Il y a environ deux semaines, vous avez publié un article [en anglais, néerlandais et allemand] affirmant que “la véritable ligne de démarcation en Israël-Palestine” se situe entre les “fondamentalistes” des deux côtés et tous ceux qui recherchent réellement la “paix”, ce par quoi vous appelez à une position qui ne choisisse pas entre une “faction dure” et l’autre. Bien que vous mettiez les deux sur un pied d’égalité en principe, vous commencez et terminez votre article par une condamnation sans appel de la conduite du Hamas, sans jamais condamner explicitement l’autre “faction dure” pour la même conduite, qu’elle a menée lentement et quotidiennement au cours des 75 dernières années. Je commence ma réponse par une question fondamentale : en tant que quoi parlez-vous ?

Des Palestiniens brandissent des drapeaux du Hamas et du Jihad islamique lors d’une marche à Hébron pour exprimer leur solidarité avec Gaza, le 27 octobre 2023. (Photo : Mamoun Wazwaz/APA Images)

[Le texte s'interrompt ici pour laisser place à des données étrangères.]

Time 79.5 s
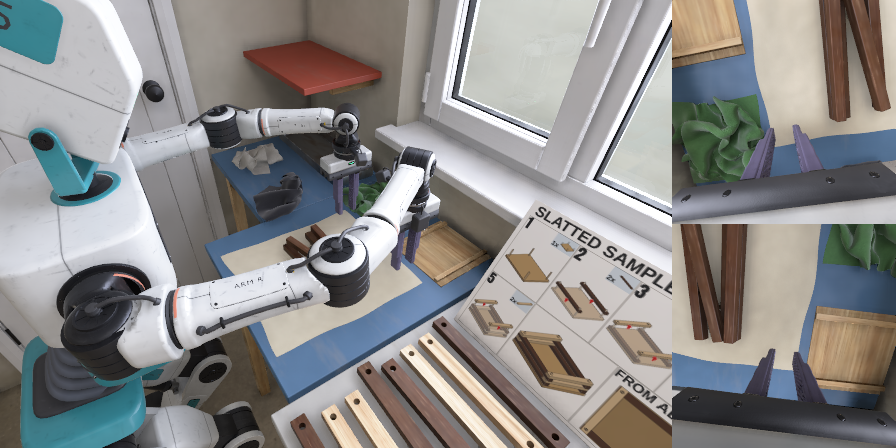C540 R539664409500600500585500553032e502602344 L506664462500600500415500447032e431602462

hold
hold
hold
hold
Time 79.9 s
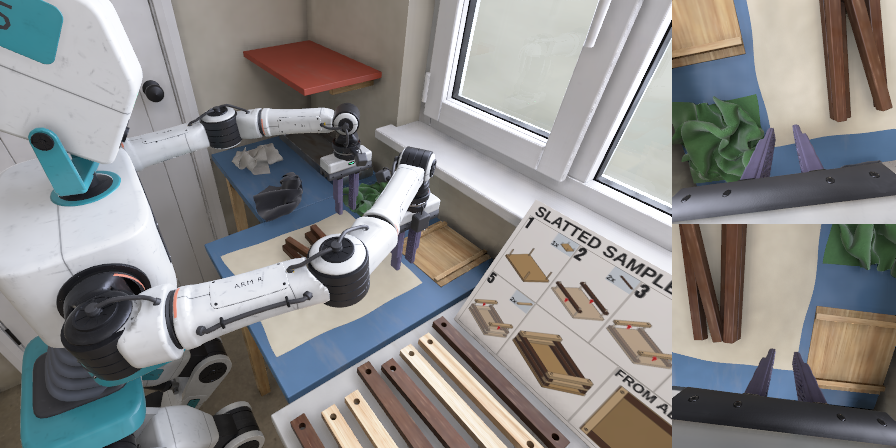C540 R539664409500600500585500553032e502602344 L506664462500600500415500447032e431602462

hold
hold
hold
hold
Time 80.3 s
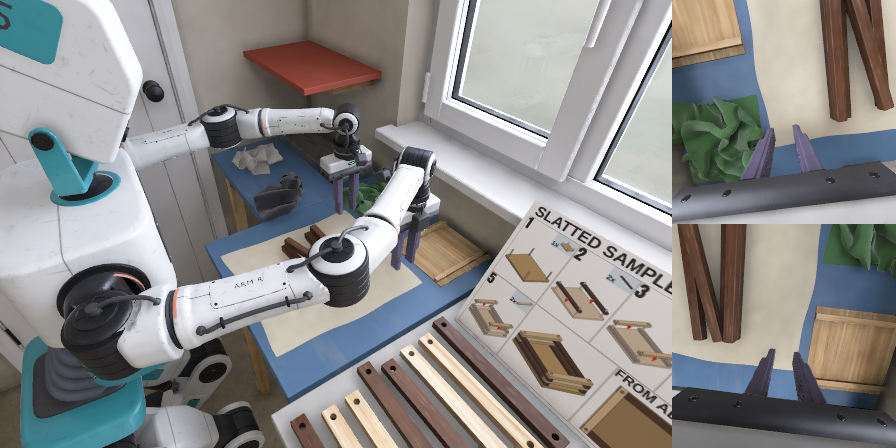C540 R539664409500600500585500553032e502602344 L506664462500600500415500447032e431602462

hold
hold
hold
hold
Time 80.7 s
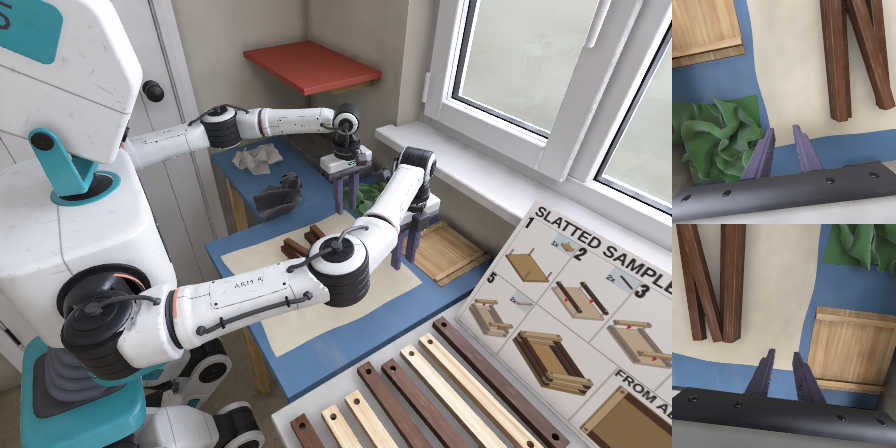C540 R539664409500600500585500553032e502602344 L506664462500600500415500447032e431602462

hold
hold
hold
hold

Parlez-vous en tant que philosophe strictement occidental engagé dans un projet occidental, tristement célèbre pour sa tradition séculaire de colonialisme “moralement négligé” qui n’a pas encore pris fin, pour l’histoire usée du civil et du barbare ? Si c’est le cas, j’accepte votre position et je n’ai rien d’autre à vous dire. Vous avez choisi votre camp. Mais si vous vous exprimez en tant que philosophe, je m’attends à un minimum de pensée critique dans votre position - surtout, à l’égard du canon politique sur lequel vous fondez votre évaluation, votre vision et votre appel à l’action. Je n’en attendais pas moins de la star de la “critique de l’idéologie”, qui est indubitablement rompue à la détection de l’autorité brutale et étendue de la manipulation idéologique - en particulier vu que les perspectives géopolitiques occidentales les plus courantes sur le Moyen-Orient ont souvent été altérées par de telles manipulations.

Votre principale réflexion sur l’idéologie était qu’elle fonctionne comme telle ; nous n’y croyons pas, mais nous la pratiquons, comme l’illustre le moment culminant du film They Live [Invasion Los Angeles, John Carpenter, 1986], où, sous tous ces titres audacieux et sensationnalistes, se cache une conception plus profonde et plus dérangeante du sujet. C’est ce que l’on peut voir dans les titres des panneaux d’affichage virtuels et physiques des médias occidentaux après le 7 octobre et ses atrocités présumées - viols, bébés décapités et autres massacres si innommables que toute personne en prenant connaissance sera affectée sur le plan humain.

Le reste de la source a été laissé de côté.